Hypothesis testing is a formal statistical procedure for making decisions about a population parameter based on sample data, by evaluating evidence against a null hypothesis (H₀) in favour of an alternative hypothesis (H₁). A test statistic is computed and compared to a critical value or converted to a p-value; if the result is statistically significant (p < α), the null hypothesis is rejected.
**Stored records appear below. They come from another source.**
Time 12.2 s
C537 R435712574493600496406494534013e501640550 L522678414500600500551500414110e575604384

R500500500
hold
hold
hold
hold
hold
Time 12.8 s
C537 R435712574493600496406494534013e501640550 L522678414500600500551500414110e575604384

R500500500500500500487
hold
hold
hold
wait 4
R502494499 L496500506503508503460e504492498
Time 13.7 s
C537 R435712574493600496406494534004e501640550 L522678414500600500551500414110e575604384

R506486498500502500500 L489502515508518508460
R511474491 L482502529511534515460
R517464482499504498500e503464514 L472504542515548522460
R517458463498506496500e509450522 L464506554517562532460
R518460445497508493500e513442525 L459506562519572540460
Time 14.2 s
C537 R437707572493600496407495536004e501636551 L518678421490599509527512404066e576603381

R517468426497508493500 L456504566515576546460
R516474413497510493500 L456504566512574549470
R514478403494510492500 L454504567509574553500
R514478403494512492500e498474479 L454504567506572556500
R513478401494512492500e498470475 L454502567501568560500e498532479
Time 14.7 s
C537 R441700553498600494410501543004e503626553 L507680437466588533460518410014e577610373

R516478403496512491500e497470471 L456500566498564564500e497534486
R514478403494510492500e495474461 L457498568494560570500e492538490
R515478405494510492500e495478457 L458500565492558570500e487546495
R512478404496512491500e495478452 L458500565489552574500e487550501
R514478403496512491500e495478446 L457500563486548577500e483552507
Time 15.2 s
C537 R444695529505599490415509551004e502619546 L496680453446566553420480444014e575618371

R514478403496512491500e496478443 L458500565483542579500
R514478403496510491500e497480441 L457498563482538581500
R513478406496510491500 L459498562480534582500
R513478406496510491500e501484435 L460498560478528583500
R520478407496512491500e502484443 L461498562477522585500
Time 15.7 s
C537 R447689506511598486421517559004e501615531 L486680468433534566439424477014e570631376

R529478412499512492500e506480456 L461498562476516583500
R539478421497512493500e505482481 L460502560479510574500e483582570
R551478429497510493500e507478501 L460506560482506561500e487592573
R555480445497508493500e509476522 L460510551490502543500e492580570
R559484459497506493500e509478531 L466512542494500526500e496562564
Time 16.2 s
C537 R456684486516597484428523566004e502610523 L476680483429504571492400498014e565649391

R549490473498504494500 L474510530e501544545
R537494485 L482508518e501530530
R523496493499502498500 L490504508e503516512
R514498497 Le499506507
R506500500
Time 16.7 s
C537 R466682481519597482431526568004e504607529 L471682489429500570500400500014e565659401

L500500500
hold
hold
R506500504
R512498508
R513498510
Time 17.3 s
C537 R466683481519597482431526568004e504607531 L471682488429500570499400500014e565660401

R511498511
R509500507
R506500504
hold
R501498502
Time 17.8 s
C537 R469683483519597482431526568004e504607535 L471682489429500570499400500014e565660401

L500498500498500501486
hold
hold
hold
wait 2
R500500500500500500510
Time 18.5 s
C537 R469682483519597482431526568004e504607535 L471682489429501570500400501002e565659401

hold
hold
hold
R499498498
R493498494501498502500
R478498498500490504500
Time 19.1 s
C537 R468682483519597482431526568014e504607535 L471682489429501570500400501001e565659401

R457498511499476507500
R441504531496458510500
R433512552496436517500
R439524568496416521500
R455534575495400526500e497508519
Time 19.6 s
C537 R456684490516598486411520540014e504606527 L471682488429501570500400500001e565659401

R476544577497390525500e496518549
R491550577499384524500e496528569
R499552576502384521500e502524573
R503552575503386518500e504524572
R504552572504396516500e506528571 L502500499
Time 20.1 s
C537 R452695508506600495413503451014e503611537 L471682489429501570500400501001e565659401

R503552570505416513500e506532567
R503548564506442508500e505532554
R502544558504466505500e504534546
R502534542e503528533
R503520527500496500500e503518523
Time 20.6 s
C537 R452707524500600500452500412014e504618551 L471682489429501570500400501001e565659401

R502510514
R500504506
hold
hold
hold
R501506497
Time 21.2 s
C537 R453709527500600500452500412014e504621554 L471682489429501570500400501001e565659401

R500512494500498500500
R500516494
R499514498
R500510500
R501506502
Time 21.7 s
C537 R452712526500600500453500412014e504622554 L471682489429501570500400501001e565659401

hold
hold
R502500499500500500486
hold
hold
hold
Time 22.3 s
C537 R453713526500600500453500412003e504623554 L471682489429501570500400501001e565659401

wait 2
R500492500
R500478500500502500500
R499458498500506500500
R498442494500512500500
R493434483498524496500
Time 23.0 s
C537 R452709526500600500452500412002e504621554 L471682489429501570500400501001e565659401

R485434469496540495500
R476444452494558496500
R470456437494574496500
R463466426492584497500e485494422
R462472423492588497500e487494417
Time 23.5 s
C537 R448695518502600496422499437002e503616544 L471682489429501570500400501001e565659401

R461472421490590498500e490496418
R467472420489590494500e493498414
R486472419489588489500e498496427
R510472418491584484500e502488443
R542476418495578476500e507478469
It underpins scientific research, clinical trials, quality assurance, and data-driven decision-making across all quantitative disciplines.
Problem
A manufacturer claims its bottles contain exactly 500 mL. A quality-control inspector measures a sample of 36 bottles and finds x̄ = 497 mL with σ = 9 mL. Test at α = 0.05 (two-tailed) whether the mean differs from 500 mL.
Solution
Step 1: H₀: μ = 500; H₁: μ ≠ 500, α = 0.05. Step 2: Z = (497 − 500) / (9 / √36) = −3 / 1.5 = −2.00. Step 3: Critical values: ±Z₀.₀₂₅ = ±1.96. Step 4: |−2.00| = 2.00 > 1.96 → reject H₀.
Answer
Z = −2.00; reject H₀ — evidence that the mean fill differs from 500 mL
| Component | Symbol/Term | Description | Decision Rule |
|---|---|---|---|
| Null hypothesis | H₀ | Default claim, assumed true | Reject if p < α |
| Alternative hypothesis | H₁ or Hₐ | Claim to support | Accept if H₀ rejected |
| Significance level | α | Threshold probability (e.g., 0.05) | Chosen before the test |
| Test statistic | Z, t, χ² | Standardised sample measure | Compared to critical value |
| p-value | p | Probability of result if H₀ true | Reject H₀ if p < α |
| Type I error | α | False positive (reject true H₀) | Controlled by setting α |
Wikimedia Commons, CC BY-SA
The p-value is the probability of obtaining a test statistic at least as extreme as the one observed, assuming the null hypothesis is true. A small p-value (typically p < 0.05) indicates that the observed data would be unlikely under H₀, providing evidence to reject it; it does not measure the probability that the null hypothesis is true. Correct interpretation of p-values is essential to avoid common statistical fallacies in research and data analysis.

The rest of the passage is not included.